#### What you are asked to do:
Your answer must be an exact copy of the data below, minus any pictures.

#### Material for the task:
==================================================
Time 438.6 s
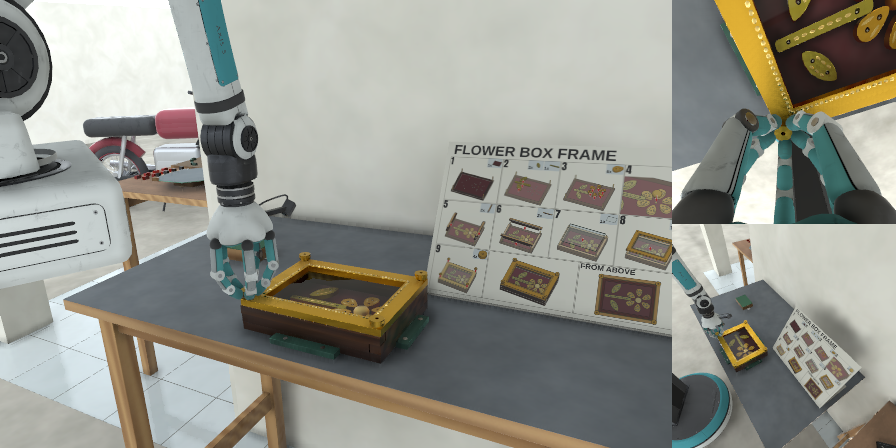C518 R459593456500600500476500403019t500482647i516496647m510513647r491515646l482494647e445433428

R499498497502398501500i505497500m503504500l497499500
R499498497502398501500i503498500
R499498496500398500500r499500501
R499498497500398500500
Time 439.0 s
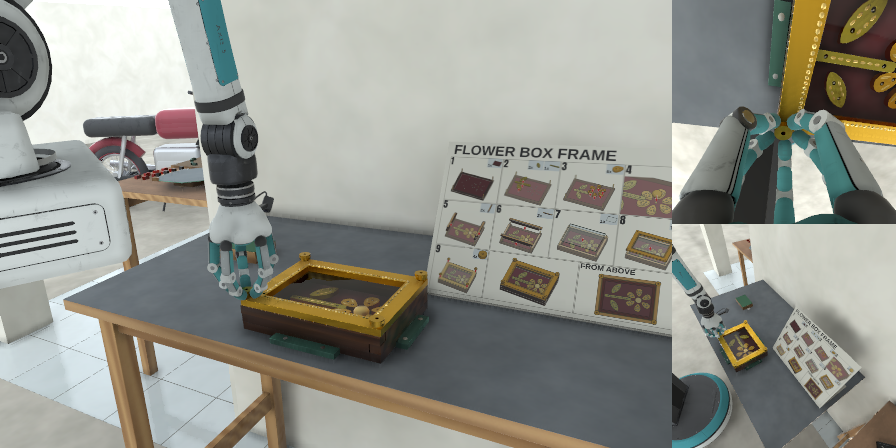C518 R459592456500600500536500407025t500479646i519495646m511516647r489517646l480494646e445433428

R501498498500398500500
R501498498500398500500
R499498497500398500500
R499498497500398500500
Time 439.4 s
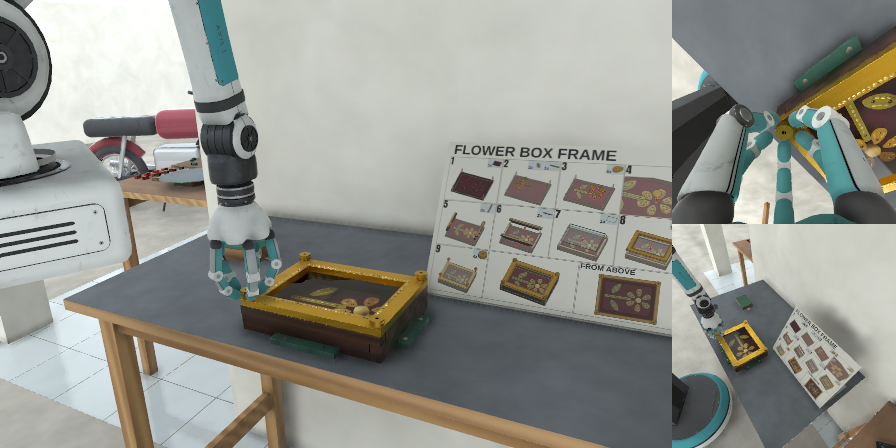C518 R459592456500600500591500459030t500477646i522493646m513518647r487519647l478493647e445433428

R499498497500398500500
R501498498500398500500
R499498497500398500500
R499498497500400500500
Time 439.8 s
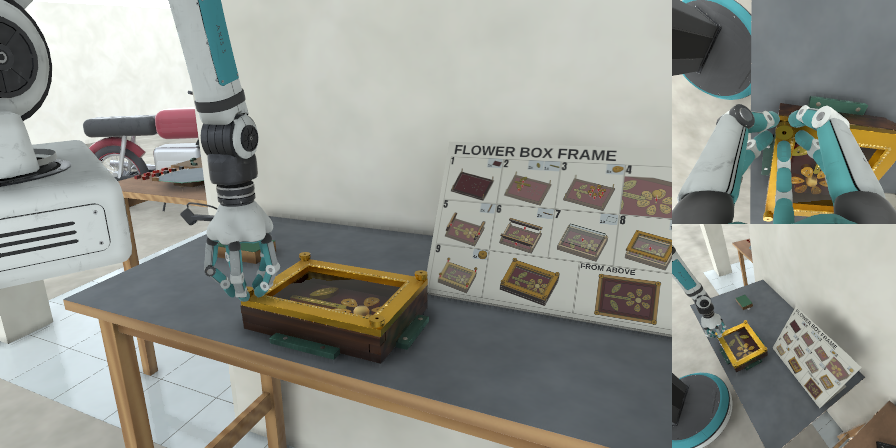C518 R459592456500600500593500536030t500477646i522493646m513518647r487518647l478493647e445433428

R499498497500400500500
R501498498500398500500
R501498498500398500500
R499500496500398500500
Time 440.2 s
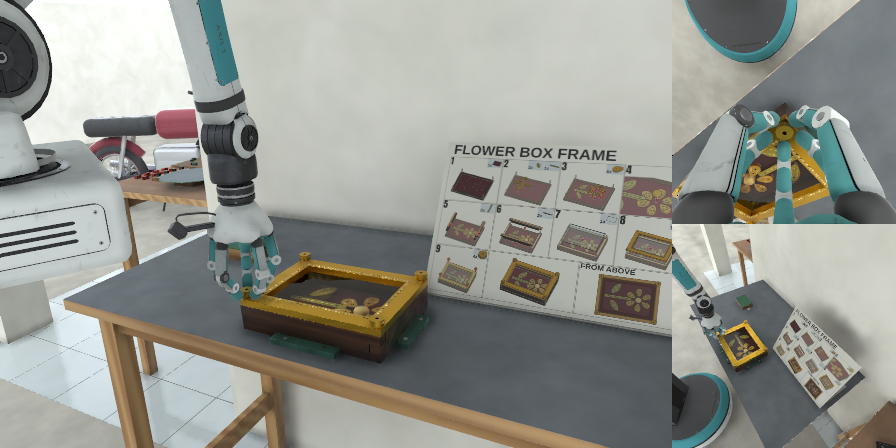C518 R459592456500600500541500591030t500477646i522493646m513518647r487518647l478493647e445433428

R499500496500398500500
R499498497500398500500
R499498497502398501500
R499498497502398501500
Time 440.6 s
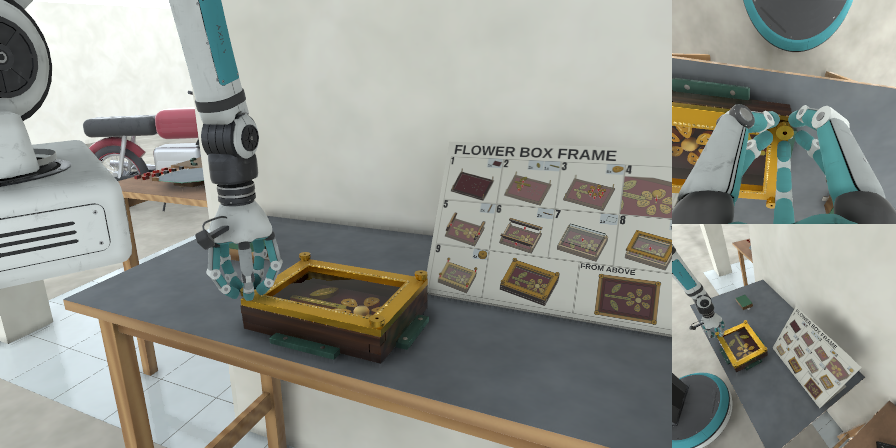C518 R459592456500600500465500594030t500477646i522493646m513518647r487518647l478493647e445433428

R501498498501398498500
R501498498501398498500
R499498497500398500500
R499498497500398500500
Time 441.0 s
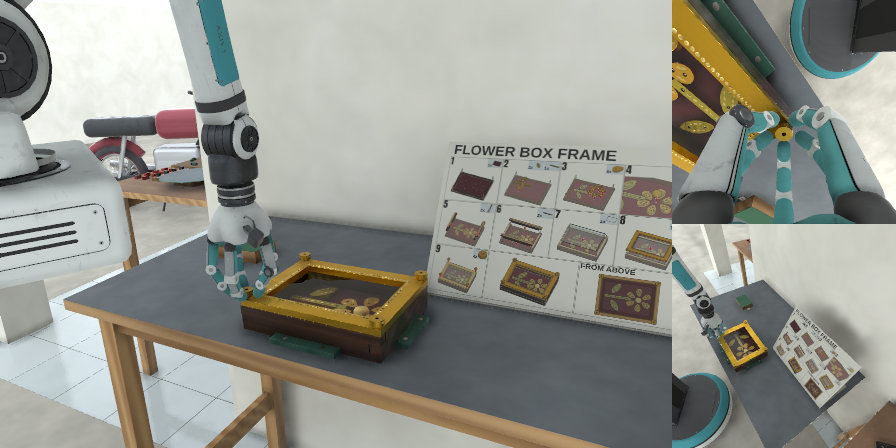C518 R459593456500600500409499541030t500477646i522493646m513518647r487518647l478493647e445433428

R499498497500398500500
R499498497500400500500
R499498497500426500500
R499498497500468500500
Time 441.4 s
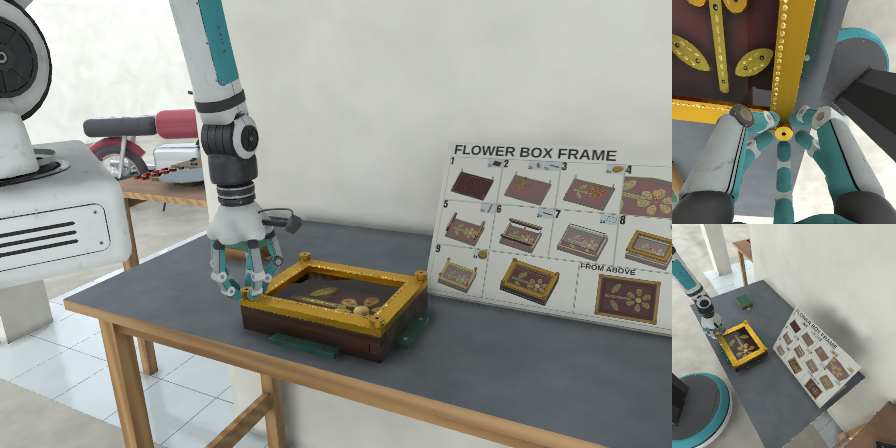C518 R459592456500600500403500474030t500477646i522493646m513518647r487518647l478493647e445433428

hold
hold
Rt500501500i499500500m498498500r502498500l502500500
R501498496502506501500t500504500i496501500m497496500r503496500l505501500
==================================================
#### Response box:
Time 438.6 s
C518 R459593456500600500476500403019t500482647i516496647m510513647r491515646l482494647e445433428

R499498497502398501500i505497500m503504500l497499500
R499498497502398501500i503498500
R499498496500398500500r499500501
R499498497500398500500
Time 439.0 s
C518 R459592456500600500536500407025t500479646i519495646m511516647r489517646l480494646e445433428

R501498498500398500500
R501498498500398500500
R499498497500398500500
R499498497500398500500
Time 439.4 s
C518 R459592456500600500591500459030t500477646i522493646m513518647r487519647l478493647e445433428

R499498497500398500500
R501498498500398500500
R499498497500398500500
R499498497500400500500
Time 439.8 s
C518 R459592456500600500593500536030t500477646i522493646m513518647r487518647l478493647e445433428

R499498497500400500500
R501498498500398500500
R501498498500398500500
R499500496500398500500
Time 440.2 s
C518 R459592456500600500541500591030t500477646i522493646m513518647r487518647l478493647e445433428

R499500496500398500500
R499498497500398500500
R499498497502398501500
R499498497502398501500
Time 440.6 s
C518 R459592456500600500465500594030t500477646i522493646m513518647r487518647l478493647e445433428

R501498498501398498500
R501498498501398498500
R499498497500398500500
R499498497500398500500
Time 441.0 s
C518 R459593456500600500409499541030t500477646i522493646m513518647r487518647l478493647e445433428

R499498497500398500500
R499498497500400500500
R499498497500426500500
R499498497500468500500
Time 441.4 s
C518 R459592456500600500403500474030t500477646i522493646m513518647r487518647l478493647e445433428

hold
hold
Rt500501500i499500500m498498500r502498500l502500500
R501498496502506501500t500504500i496501500m497496500r503496500l505501500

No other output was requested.